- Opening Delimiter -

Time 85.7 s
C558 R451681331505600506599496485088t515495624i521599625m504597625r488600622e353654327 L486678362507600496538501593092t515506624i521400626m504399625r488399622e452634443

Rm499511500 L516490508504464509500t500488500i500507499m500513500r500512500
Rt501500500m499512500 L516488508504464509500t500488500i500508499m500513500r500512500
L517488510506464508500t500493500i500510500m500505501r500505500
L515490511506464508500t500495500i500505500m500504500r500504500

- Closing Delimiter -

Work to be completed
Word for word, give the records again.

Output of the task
Time 85.7 s
C558 R451681331505600506599496485088t515495624i521599625m504597625r488600622e353654327 L486678362507600496538501593092t515506624i521400626m504399625r488399622e452634443

Rm499511500 L516490508504464509500t500488500i500507499m500513500r500512500
Rt501500500m499512500 L516488508504464509500t500488500i500508499m500513500r500512500
L517488510506464508500t500493500i500510500m500505501r500505500
L515490511506464508500t500495500i500505500m500504500r500504500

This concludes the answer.